The internet has been an important utility in our daily life. To some, it is used to access information and to reach out. But to others, it is life itself. What happens when there is no connection? Does it feel like someone has turned off your life-support system? Or do you feel like pulling someone else’s plug (switches or charger)? Here is what you need to know


Internet Addiction is defined as any online-related, compulsive behaviour which interferes with normal living and causes severe stress on family, friends, loved ones, and one’s work environment. Internet addicts make the Internet a priority more important than family, friends, and work. The Internet becomes the organizing principle of addicts’ lives.
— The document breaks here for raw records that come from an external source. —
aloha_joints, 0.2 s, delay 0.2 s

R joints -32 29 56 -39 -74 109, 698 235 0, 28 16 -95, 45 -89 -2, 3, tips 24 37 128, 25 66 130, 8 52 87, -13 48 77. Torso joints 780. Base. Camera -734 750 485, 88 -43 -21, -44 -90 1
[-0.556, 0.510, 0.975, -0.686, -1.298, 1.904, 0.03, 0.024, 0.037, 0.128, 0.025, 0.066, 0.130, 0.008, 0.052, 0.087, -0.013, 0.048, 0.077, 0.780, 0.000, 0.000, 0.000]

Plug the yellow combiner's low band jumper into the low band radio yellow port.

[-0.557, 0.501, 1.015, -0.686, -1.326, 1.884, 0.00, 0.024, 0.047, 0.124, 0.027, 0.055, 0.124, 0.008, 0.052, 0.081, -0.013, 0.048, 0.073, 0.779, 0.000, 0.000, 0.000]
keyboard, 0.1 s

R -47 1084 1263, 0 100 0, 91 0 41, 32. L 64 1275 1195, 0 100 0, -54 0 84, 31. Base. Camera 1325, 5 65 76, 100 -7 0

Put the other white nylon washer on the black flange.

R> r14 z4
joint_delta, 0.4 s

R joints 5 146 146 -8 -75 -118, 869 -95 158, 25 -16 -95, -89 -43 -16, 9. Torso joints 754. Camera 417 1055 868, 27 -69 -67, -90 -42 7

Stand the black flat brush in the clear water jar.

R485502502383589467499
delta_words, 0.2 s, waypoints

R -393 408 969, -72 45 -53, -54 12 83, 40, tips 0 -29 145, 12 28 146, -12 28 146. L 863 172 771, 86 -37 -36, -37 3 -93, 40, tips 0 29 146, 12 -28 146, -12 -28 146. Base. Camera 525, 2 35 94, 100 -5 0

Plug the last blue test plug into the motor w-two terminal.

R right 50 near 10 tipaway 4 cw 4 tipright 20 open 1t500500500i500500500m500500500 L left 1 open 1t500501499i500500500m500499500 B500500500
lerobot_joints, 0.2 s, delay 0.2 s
They are willing to sacrifice what they cherish most in order to preserve and continue their unhealthy behaviour.

Forms of Internet Addiction are such as:

  • Information overload –decreased productivity at work and fewer interactions with family members.
  • Online pornography/ sex
  • Online gambling (gambling addiction)
  • Online gaming
  • Online shopping
  • Social Media


Meeting 5 of the criteria of the Internet Addiction Diagnostic Questionnaire (IADQ) means you could be addicted.

  1. Do you feel preoccupied with the Internet (think about previous online activity or anticipate next online session)?
  2. Do you feel the need to use the Internet with increasing amounts of time in order to achieve satisfaction?
  3. Have you repeatedly made unsuccessful efforts to control, cut back, or stop Internet use?
  4. Do you feel restless, moody, depressed, or irritable when attempting to cut down or stop Internet use?
  5. Do you stay online longer than originally intended?
  6. Have you jeopardized or risked the loss of significant relationship, job, educational or career opportunity because of the Internet?
  7. Have you lied to family members, therapist, or others to conceal the extent of involvement with the Internet?
  8. Do you use the Internet as a way of escaping from problems or of relieving a dysphoric mood (e.g., feelings of helplessness, guilt, anxiety, depression)?
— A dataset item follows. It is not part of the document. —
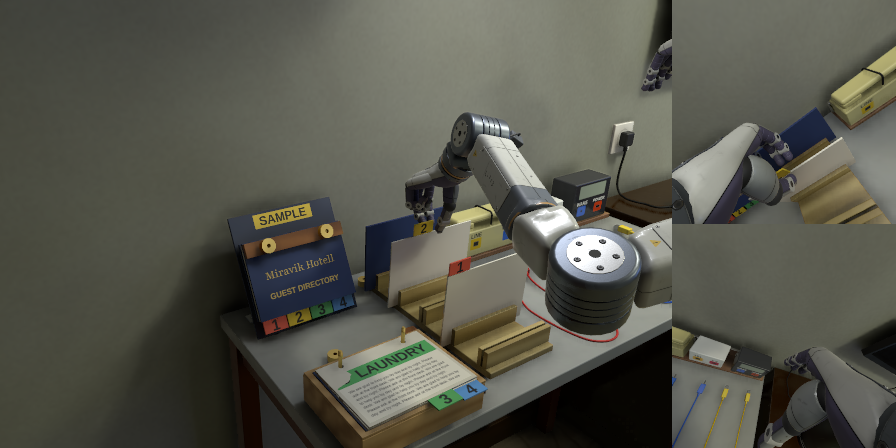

  • You suffer from anxiety.An anxiety disorder like obsessive-compulsive disorder may also contribute to excessive email checking and compulsive Internet use.
  • You are depressed.It contributes to stress, isolation and loneliness.
  • You have any other addictions.Many Internet addicts suffer from other addictions, such as drugs, alcohol, gambling, and sex.
  • You lack social support.Used as a safe way of establishing new relationships but lack of personal interaction.
  • You’re an unhappy teenager.You might be wondering where you fit in and the Internet could feel more comfortable than real-life friends.
  • You are stressed.The longer you spend online, the higher your stress levels will be.
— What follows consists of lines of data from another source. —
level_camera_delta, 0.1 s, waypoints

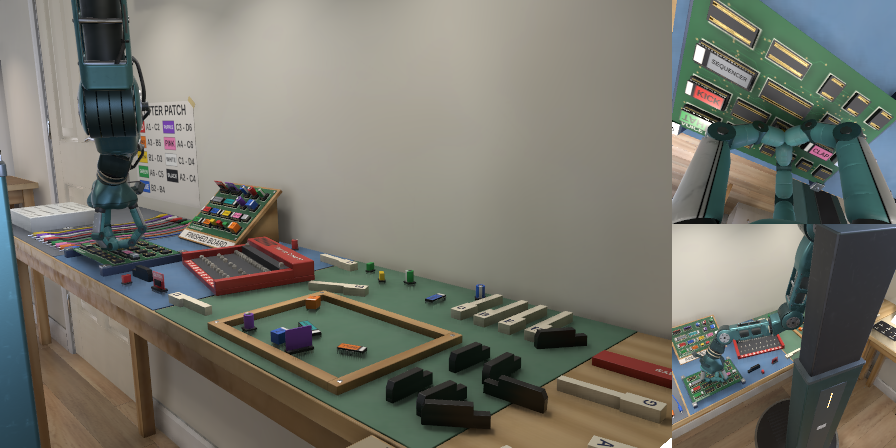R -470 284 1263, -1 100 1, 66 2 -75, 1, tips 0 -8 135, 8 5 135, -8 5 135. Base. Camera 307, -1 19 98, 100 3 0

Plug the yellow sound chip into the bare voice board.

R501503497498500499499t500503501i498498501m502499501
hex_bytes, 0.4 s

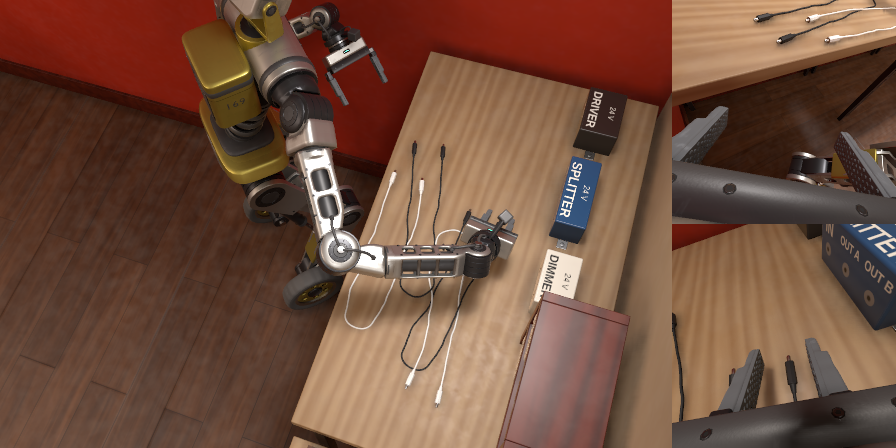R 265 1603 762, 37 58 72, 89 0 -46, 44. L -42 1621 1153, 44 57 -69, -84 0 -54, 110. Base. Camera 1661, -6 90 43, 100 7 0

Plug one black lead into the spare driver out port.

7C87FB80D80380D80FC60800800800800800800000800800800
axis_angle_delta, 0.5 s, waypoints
Physical Symptoms of Internet Addiction

  • Carpal Tunnel Syndrome (pain and numbness in hands and wrists)
  • Dry eyes or strained vision
  • Back aches and neck aches; severe headaches
  • Sleep disturbances
  • Pronounced weight gain or weight loss


  • Encourage social activities. Increase and set the time you spend in personal communication with people.
  • Stay connected with the offline world. Find hobbies that get you away from the computer.
  • Set reasonable Internet use goals and stick to them. Use an alarm clock to signal that your online time is up.
  • Take frequent breaks.At least five minutes each hour, and do some other activities.
  • Use parental control apps.Limit usage of data in smartphones, or restricting texting and web browsing to certain times of the day.
  • Therapy and counselling for Internet addiction.Cognitive behavioural therapy or Mindfulness-based approach provide step-by-step ways to develop self-awareness, coping skills and social skills to stop compulsive internet behaviours.



  • Be a good role model.
  • Get your friend to involved in non-Internet related interests and social activities.
  • Talk to your friend about your concerns
  • Support their desire for change.
Internet Addiction Inforgraphic 
 Always Online or on the line?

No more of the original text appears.